When the British boyband split up in 1996, the press conference was broadcast live. During the Q&A, a journalist from BBC Manchester told the sombre group: “We’ve just had a 14-year-old fan phone in tears. What’s your message to her?” Looking a little befuddled, Mark Owen replied: “Erm … we’re sorry, I suppose.”

Tears were the least of it. I vividly remember being in my classroom, nearly as shellshocked as Owen was, as my classmates held an impromptu vigil before registration. A shrine developed outside HMV on Oxford Street, complete with candles. The Samaritans set up a hotline to counsel distraught fans. Schools held special assemblies for pastoral care. “Tears aren’t worth shedding for us four,” Owen added. “It isn’t the end for us, d’you know what I mean?”

Perhaps partly because of this outsized reaction, when One Direction split up in 2016 it was couched as an “indefinite hiatus”. In online communities, “you weren’t allowed to call it a breakup,” one fan recalled on Reddit. “It was strictly a hiatus and it was strictly so they could travel and chill on a beach, not because they wanted to pursue solo projects.” In retrospect, the intensity of this denial is understandable: these breakup moments were, for different generations, the first time many girls had dealt with the loss of something they loved.

Boybands have a surreal and fascinating position in many young girls’ lives. Softly, handsomely, they guide us through our first experience of romantic love. Big eyes looking up from under perfect hair, humbly asking you to be their girl – at a time when no one is actually asking us that, because we are awkward teenagers whose hair refuses to behave and we have just got our first periods. They wink and grin at us in music videos, assuring us they are sharing all of this with them.

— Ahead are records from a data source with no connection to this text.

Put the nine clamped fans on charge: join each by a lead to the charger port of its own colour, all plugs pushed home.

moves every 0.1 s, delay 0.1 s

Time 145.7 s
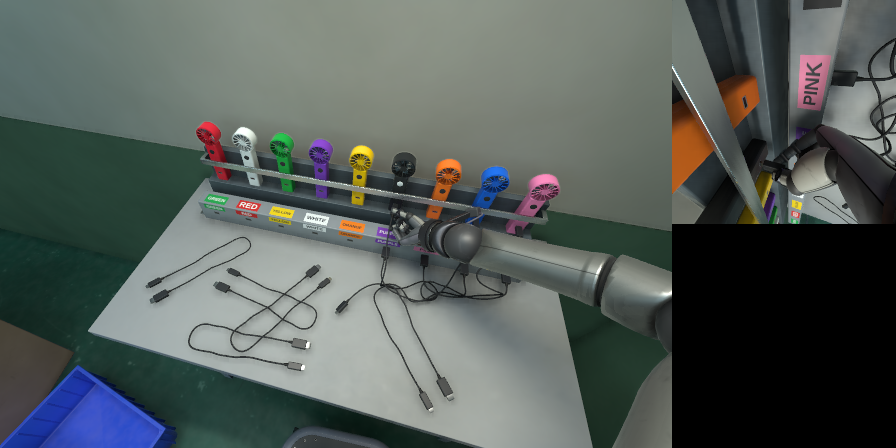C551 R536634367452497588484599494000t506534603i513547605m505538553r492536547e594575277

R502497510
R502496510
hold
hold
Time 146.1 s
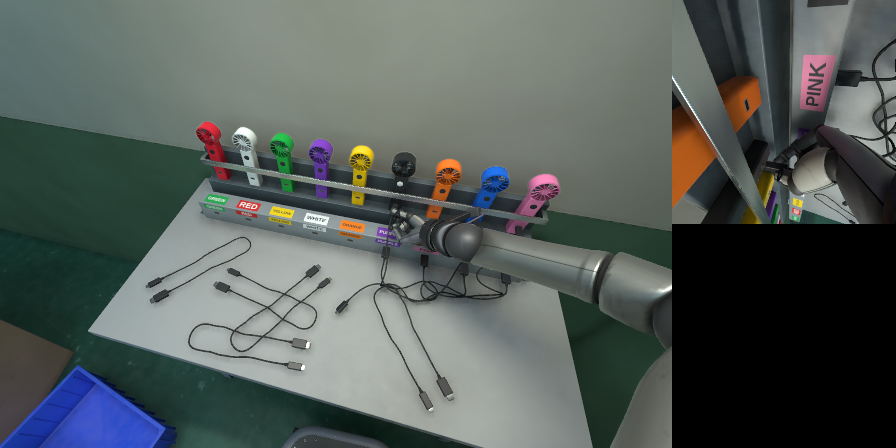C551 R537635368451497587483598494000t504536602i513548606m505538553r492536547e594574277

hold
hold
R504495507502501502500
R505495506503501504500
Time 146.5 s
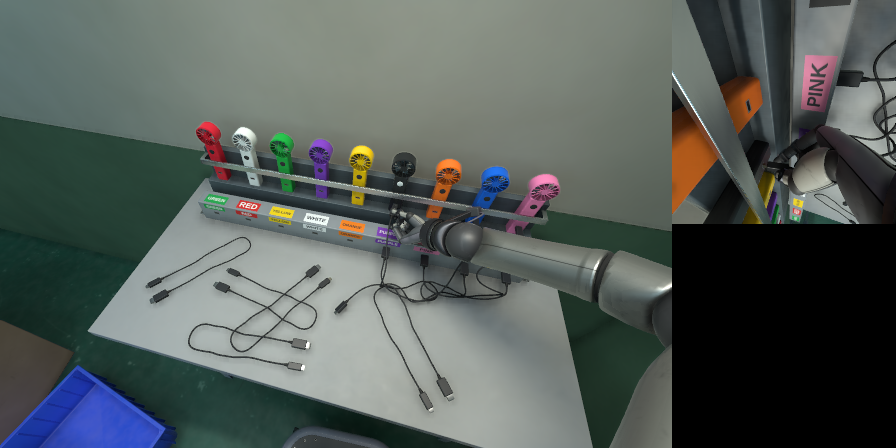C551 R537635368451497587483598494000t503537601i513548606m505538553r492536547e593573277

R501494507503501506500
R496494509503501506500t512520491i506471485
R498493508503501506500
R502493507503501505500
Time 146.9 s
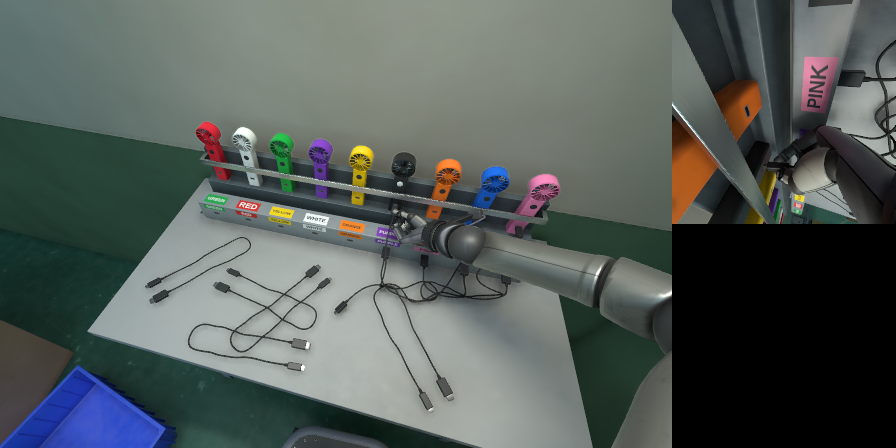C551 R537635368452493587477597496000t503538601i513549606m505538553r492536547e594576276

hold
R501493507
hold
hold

One Direction performing live in 2012. Photograph: Scott Barbour/Getty Images

Much dismissed by Serious Music Fans, the songs are often incredible – precision engineered by top songwriters to romance swathes of people while sounding as if they are aimed just at you. They gently promise us that we are beautiful even if we don’t know it, that everything else will be OK as long as we love them, that one day someone will obsess sorrowfully over the lipstick mark we left on a coffee cup. Who doesn’t want that? And between the romance, there is dancing, there are in-jokes, there are killer hooks.

We live in a patriarchal society and even if you don’t have the language to describe it as that, you feel the effects. When grown men leer at adolescent girls and misogyny is a fact of life, boybands offer a different option, even if it isn’t real. They are clean, sweet, palatable. When the men around you are being gross or condescending, five pleasant lads larking about on stage and singing about their feelings is a potent alternative – even a hoped-for ideal.

Liam Payne’s death, so stark and horribly real, induces a much more traditional feeling of grief than the one experienced in the wake of a boyband breakup. This is the loss of someone many women once loved – as with my Take That experience, that love was not synthetic or simulated, but embodied and real. For former One Direction fans there are other, parallel strands of grief: for the irreversible loss of the original much-loved quintet, and perhaps for the absurdly passionate girl they used to be. When you love a boyband in adolescence, you love them with your whole heart. People are often quick to sneer at “hysterical” screaming female fans, but these girls are in the throes of natural feelings that adulthood often teaches us to muffle. And when boybands break up, and break our hearts, we learn something for when stronger grief visits us.